If you’re modeling various retirement financial scenarios, consider talking it over with a financial advisor.

Income Budget

Your $2,800 monthly Social Security benefit provides a strong foundation for retirement income. On an annual basis, that equals $33,600 before taxes. Because Social Security is adjusted for inflation and continues for life, it can serve as the baseline for covering essential expenses such as housing, utilities and groceries.

With $1.6 million in an IRA at age 62, a common starting point is a 3% to 4% withdrawal rate. That could translate to roughly $48,000 to $64,000 per year, though retiring in your early 60s may call for leaning toward the more conservative end of that range. Combined with Social Security, this could produce approximately $81,600 to $97,600 in gross annual income.
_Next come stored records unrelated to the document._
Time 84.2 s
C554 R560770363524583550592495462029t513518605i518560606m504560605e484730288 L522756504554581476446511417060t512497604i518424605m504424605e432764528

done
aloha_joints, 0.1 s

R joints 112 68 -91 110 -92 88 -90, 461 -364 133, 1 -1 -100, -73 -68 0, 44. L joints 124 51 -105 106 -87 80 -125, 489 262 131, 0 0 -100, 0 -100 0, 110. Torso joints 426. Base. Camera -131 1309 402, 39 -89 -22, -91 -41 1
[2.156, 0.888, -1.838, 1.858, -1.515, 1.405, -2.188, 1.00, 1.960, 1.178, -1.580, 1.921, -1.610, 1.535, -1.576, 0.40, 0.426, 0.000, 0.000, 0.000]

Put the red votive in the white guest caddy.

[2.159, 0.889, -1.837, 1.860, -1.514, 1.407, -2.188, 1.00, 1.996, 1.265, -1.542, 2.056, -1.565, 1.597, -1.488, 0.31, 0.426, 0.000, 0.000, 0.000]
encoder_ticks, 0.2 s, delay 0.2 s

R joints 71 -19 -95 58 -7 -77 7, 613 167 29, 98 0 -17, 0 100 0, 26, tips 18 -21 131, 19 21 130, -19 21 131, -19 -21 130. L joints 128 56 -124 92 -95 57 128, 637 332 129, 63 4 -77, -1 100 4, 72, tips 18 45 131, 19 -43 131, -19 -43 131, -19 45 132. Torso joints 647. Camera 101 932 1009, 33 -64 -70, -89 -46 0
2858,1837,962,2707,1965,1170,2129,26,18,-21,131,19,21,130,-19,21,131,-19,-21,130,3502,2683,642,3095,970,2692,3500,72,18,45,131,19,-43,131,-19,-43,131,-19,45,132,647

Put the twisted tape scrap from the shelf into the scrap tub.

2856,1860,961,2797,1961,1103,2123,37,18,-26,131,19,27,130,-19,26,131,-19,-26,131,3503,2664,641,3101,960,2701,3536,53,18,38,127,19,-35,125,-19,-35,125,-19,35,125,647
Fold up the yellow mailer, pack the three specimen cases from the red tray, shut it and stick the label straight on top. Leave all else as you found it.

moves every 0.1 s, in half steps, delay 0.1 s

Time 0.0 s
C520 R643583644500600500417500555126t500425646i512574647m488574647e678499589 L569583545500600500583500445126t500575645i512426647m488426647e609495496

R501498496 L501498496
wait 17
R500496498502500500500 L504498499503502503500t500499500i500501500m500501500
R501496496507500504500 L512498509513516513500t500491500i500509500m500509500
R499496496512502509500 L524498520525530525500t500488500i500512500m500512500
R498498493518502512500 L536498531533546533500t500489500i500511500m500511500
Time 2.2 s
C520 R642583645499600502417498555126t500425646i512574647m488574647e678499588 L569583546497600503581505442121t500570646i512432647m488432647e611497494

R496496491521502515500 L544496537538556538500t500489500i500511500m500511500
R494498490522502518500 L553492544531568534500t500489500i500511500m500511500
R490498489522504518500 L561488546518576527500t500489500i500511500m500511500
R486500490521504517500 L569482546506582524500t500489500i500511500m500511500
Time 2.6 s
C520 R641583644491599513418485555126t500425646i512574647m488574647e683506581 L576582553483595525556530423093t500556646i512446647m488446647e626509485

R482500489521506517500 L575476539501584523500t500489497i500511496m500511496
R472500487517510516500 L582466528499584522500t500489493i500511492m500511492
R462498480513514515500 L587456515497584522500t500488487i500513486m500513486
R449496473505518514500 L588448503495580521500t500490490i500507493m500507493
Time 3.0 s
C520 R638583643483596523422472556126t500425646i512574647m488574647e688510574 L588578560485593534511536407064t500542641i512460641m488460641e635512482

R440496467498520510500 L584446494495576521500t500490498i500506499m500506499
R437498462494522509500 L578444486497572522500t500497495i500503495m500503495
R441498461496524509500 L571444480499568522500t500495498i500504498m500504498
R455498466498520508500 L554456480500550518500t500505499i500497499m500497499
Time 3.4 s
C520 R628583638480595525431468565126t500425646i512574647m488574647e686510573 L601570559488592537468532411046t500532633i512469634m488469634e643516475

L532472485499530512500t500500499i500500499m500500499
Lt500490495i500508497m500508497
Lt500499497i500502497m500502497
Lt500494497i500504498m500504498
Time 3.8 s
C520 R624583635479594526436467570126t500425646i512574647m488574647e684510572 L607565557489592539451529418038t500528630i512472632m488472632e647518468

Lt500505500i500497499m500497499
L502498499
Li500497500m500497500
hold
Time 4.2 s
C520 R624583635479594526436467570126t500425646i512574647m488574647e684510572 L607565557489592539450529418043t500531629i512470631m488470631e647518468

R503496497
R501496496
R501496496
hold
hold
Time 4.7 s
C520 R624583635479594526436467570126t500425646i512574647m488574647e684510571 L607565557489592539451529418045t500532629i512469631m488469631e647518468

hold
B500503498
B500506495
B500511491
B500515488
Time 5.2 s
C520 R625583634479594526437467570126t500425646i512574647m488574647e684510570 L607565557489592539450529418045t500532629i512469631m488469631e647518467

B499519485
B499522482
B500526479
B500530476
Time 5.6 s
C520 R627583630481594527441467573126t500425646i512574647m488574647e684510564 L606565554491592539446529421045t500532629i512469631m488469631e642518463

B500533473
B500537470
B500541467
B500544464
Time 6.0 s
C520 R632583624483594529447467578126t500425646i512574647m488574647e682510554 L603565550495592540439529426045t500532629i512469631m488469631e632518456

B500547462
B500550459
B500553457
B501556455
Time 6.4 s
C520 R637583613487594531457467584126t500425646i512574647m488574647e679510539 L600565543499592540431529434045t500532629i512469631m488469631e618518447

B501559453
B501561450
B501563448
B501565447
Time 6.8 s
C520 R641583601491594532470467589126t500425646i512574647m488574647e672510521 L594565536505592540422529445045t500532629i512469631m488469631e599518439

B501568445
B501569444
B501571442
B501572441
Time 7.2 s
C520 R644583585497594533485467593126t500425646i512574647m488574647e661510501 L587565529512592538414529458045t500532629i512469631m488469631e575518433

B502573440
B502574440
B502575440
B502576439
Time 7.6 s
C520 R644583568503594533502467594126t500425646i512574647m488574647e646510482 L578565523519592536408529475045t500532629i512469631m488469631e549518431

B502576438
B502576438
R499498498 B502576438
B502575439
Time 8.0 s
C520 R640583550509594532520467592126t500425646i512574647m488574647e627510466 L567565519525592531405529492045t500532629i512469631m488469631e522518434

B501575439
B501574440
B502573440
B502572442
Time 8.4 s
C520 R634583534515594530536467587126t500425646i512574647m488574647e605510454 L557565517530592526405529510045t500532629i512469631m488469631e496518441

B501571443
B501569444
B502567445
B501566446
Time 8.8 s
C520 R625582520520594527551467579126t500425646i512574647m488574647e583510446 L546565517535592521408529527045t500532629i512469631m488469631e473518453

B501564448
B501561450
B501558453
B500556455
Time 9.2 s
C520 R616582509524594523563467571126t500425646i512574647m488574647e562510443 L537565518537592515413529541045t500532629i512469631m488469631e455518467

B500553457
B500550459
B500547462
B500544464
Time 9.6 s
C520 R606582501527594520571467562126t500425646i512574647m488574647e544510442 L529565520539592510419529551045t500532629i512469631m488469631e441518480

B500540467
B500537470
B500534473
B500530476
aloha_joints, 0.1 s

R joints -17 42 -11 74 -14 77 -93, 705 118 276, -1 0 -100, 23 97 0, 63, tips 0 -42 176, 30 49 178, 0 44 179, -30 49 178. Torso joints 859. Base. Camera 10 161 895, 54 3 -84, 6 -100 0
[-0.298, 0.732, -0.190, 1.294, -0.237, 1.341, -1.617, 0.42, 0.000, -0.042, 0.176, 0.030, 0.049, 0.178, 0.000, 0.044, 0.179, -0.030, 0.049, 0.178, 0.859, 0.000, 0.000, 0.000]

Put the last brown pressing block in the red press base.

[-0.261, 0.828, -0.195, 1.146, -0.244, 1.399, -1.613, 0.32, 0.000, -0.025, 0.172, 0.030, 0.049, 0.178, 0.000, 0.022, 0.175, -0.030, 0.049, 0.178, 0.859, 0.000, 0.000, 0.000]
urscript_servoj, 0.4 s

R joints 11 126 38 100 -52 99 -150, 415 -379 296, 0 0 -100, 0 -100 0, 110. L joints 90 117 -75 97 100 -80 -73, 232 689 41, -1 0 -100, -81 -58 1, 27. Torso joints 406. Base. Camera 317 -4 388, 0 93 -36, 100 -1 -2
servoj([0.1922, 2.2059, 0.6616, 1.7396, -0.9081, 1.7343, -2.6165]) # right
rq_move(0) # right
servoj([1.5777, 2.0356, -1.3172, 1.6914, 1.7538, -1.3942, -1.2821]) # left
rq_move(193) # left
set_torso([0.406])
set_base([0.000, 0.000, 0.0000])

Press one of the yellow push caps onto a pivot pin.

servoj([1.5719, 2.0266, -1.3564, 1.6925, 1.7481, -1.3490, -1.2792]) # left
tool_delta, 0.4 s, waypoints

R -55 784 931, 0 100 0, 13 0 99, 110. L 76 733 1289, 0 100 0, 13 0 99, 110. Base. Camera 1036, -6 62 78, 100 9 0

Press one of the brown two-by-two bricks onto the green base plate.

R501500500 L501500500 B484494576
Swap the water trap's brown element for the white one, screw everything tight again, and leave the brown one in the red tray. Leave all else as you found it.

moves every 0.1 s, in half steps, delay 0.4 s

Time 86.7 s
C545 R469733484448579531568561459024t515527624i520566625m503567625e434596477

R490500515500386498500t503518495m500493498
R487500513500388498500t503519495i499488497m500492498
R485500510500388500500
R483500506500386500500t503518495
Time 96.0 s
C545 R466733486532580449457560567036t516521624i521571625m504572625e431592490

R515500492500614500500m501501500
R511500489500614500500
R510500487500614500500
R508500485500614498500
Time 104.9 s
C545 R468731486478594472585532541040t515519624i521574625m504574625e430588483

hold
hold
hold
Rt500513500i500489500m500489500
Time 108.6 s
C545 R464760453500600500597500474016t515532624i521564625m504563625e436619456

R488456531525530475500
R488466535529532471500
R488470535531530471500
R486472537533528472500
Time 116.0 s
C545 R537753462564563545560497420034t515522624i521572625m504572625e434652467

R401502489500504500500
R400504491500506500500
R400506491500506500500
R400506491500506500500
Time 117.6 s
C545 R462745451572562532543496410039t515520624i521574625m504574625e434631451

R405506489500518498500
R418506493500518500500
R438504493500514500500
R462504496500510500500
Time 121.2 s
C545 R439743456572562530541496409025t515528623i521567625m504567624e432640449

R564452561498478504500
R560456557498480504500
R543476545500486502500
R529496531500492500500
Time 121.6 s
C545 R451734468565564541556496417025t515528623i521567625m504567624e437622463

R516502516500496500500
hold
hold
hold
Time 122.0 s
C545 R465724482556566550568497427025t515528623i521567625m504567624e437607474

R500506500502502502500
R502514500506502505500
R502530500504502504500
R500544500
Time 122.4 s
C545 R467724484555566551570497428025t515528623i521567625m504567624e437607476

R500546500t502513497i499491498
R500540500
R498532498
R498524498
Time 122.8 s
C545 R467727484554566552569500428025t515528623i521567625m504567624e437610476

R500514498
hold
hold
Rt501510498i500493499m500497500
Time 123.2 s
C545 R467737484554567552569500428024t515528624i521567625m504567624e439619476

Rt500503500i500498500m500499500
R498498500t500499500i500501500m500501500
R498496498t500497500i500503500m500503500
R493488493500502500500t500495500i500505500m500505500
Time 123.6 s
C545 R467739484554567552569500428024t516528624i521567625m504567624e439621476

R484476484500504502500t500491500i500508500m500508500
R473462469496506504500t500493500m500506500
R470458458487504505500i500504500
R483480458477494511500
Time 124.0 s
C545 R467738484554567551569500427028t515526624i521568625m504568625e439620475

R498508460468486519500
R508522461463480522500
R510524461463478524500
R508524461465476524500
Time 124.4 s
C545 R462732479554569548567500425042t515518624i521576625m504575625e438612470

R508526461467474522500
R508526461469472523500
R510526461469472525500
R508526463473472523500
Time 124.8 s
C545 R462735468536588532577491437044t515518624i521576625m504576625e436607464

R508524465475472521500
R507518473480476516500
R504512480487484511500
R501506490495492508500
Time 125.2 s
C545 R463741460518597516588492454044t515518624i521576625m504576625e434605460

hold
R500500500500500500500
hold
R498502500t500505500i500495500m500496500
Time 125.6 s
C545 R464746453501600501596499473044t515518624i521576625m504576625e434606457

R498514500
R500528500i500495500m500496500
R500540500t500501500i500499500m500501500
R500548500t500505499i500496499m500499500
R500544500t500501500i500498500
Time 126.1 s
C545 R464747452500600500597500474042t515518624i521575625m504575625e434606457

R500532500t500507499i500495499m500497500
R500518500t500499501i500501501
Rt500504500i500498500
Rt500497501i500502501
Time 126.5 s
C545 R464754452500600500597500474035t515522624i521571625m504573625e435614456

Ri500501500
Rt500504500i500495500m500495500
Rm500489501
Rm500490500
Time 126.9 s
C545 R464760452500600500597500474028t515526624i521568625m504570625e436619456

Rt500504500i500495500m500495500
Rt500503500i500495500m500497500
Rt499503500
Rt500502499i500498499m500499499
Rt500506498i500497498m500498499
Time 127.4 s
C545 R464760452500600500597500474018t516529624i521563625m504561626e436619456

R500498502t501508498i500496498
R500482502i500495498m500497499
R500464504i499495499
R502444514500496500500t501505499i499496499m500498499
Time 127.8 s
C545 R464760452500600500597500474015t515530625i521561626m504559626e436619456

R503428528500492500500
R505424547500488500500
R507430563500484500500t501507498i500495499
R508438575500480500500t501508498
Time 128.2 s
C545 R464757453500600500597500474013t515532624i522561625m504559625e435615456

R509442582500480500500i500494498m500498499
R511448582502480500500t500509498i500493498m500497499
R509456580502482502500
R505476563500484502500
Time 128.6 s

Withdrawals from a traditional IRA are generally taxed as ordinary income, and a portion of your Social Security may also be taxable depending on your total income. After federal and possible state taxes, your spendable income will likely be lower than your gross total. Building taxes into your income budget helps prevent overestimating what you can comfortably spend.

Once you’ve estimated your after-tax income, divide your budget into fixed expenses and flexible spending. Fixed costs might include housing, insurance, healthcare and basic living expenses. Discretionary categories, such as travel, hobbies and dining out, can be adjusted if markets decline or unexpected costs arise.

Your income budget should not be static. Market returns, inflation and personal circumstances can change over time. Periodically reviewing your withdrawal rate and spending patterns, ideally with a financial advisor, can help ensure your $1.6 million portfolio and Social Security benefit continue to support a sustainable retirement lifestyle.

Expense Budget

There are a few different methods of estimating expenses in retirement. One is to estimate expenses as a percentage of retiree earnings the last year of working. The percentage used ranges from 55% to 90%, with lower-income retirees typically employing a higher percentage.

A figure of 70% is one of the more widely used. Average salary for someone 55-64 in 2023 was $63,544, according to the Bureau of Labor Statistics. For an average 62-year-old retiree, then, using this approach suggests annual expenses of $63,544 times 70% or $44,480.80, well below the estimated annual retirement income of $97,600.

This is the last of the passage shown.